The magnates, as has been shown, brook small interference with prevailing customs. Their near dependents, retainers, and “poor relations” think as they think, and feel as they feel; and the great majority of the professional moulders of opinion, drawing their inspiration from above, preach and teach as the magnates would have them. The general social passivity following the pressure of all these influences upon the public mind is as certain and inescapable as a mathematical conclusion.

II

A powerful auxiliary to the preaching of the sanctity of custom is the extolling of individual “success.” At the very time when socio-industrial processes are settling to a fixed routine and socio-industrial forms to a fixed status,—when day by day there is found less room at the top and more room at the bottom,—the chorus of exhortation to the men of the land to bestir themselves reaches its highest pitch.

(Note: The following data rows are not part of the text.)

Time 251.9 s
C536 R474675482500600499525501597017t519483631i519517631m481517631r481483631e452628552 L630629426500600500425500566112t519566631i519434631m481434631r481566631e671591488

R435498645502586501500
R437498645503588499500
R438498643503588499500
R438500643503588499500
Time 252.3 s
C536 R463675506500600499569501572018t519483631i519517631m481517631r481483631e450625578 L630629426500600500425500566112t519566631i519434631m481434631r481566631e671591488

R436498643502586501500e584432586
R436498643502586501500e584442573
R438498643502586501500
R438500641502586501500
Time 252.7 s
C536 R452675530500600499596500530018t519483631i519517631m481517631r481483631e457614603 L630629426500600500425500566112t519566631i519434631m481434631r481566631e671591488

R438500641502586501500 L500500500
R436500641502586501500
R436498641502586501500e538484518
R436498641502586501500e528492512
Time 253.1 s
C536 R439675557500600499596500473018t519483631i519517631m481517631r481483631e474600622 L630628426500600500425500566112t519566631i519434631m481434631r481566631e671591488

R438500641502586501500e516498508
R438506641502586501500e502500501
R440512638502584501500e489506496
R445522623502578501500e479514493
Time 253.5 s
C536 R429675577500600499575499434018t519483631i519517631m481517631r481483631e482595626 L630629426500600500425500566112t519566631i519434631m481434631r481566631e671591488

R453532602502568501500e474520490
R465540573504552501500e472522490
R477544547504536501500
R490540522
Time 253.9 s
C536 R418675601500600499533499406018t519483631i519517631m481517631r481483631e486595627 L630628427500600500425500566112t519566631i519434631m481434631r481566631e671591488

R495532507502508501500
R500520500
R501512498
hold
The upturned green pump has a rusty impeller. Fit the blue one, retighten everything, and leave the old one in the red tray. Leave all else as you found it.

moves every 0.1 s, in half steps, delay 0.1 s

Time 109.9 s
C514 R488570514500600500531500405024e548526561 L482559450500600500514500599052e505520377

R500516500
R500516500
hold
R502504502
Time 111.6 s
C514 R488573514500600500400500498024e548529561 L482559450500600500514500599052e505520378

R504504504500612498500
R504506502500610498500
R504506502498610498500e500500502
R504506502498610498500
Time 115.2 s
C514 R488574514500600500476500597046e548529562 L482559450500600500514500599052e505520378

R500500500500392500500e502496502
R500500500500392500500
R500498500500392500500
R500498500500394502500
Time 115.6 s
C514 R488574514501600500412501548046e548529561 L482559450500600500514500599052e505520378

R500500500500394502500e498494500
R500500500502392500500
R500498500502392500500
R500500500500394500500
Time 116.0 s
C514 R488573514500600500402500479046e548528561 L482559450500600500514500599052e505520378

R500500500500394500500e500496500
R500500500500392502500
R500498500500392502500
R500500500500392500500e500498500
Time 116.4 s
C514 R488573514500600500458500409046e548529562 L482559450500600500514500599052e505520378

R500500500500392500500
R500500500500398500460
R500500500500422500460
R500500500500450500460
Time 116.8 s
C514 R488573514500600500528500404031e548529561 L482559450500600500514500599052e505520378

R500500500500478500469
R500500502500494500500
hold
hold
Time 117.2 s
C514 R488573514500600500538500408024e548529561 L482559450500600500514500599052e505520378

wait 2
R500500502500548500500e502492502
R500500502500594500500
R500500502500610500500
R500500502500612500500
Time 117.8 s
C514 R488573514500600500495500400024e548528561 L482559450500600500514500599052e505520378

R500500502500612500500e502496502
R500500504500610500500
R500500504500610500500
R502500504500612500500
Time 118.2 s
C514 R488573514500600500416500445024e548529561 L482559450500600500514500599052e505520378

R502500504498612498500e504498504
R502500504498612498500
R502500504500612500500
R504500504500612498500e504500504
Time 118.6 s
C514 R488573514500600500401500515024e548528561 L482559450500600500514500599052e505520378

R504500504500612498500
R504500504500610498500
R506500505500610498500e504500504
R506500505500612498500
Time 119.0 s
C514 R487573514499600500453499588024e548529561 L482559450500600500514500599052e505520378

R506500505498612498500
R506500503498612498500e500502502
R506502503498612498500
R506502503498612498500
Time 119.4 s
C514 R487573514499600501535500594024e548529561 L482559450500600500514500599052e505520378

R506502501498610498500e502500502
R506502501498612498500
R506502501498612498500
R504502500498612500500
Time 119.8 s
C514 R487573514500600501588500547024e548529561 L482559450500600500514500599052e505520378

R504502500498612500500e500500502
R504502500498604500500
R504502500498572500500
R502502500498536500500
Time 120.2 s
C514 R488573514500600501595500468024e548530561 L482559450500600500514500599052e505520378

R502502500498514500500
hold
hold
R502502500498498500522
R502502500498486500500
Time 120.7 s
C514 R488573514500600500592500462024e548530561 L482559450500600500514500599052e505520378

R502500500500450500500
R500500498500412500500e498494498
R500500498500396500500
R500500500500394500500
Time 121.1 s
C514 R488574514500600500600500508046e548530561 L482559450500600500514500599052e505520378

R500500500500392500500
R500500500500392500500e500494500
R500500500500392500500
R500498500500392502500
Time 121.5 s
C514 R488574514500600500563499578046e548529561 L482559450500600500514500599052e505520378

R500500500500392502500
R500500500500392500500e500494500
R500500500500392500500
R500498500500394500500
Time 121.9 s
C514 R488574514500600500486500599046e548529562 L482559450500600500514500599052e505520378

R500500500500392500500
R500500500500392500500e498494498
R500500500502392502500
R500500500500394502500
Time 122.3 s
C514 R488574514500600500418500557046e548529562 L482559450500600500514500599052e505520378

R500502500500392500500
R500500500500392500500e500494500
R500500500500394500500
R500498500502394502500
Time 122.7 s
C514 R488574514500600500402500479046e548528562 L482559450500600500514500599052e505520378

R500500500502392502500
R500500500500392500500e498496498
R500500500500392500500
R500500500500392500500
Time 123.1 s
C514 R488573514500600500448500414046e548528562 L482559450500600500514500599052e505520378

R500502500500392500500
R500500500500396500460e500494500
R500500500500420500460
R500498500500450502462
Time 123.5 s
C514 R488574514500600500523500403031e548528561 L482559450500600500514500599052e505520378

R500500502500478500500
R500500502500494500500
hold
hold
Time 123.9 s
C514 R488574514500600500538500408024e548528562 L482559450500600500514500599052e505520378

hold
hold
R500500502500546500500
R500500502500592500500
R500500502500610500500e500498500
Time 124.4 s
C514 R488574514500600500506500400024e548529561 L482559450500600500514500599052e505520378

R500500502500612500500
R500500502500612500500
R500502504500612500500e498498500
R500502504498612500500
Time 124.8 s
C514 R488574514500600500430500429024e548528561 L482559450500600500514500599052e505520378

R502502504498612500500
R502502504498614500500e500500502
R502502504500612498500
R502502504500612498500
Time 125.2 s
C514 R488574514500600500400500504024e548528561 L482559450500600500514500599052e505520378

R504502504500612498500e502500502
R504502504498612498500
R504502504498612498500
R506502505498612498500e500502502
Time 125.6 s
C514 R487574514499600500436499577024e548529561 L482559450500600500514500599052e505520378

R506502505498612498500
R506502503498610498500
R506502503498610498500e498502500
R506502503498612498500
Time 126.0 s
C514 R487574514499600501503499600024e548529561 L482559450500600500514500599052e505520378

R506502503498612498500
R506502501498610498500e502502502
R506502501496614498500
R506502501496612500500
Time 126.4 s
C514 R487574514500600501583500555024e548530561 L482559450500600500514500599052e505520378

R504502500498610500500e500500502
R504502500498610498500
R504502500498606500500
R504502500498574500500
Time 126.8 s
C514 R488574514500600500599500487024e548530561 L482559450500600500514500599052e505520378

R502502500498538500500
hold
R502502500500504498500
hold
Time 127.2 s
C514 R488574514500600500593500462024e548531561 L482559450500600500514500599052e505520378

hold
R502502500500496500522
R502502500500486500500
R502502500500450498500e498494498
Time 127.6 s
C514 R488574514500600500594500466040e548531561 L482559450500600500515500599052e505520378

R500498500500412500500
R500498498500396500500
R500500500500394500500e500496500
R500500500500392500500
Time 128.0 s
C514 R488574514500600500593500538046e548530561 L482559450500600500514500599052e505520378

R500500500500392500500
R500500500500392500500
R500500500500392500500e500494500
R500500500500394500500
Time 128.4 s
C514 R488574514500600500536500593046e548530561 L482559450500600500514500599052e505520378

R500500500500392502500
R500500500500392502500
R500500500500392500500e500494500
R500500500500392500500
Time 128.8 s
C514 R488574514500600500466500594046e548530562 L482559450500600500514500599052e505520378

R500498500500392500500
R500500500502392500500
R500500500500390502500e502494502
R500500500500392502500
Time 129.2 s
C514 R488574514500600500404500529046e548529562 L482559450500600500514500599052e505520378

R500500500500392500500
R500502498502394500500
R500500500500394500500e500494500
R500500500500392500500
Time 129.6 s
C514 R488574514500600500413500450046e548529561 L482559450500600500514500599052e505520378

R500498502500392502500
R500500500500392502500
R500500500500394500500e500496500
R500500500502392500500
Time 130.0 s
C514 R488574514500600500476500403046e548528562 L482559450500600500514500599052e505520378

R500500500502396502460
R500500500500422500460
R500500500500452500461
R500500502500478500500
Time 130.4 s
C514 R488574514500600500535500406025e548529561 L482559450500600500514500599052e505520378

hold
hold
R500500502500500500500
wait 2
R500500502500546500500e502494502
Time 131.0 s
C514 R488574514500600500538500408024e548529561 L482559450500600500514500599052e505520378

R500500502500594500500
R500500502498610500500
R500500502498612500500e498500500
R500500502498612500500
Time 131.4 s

Meddle not with custom and the law, is the injunction; leave those to abler and wiser heads—meaning, of course, the present formulators and manipulators thereof. Meddle not with things as they are, but while your companions sleep, “toil upward in the night,” and carve out a career for yourself among the stars. Put no faith in general social changes, except such as result from the combined effect of each unit concerning himself solely with his own material salvation. There is no social betterment without precedent individual betterment, it is urged. “You cannot make a bad man good by legislation,” is the admonitory adage, and “You cannot make a poor man rich by legislation” is its twin. If certain persons hold to the theory that corrective laws have a definite reaction upon character, and that in every civilization worthy the name there are social institutions, founded in law, which are immeasurably in advance of the general average of sanity, sobriety, and honesty of the citizenship, such persons are but dreamers, and are not to be taken too seriously. So, too, with the dictum regarding the statutory enhancement of riches. There are those who insinuate that it is heard most often from the lips of the industrial magnates, the majority of whom are living examples of the fact that riches may be garnered by means of tariffs and other privilege-giving laws; and from the laissez-faire tariff reformers, whose reiterated argument against protective duties is that they are law-given privileges by which the few gain wealth at the expense of the many. But persons who question this profound adage are unsophisticated. They fail to discriminate properly. The adage is one which, like a simile or metaphor, should not be stretched too far. It has its true and legitimate bearing only when it is applied to the very poor.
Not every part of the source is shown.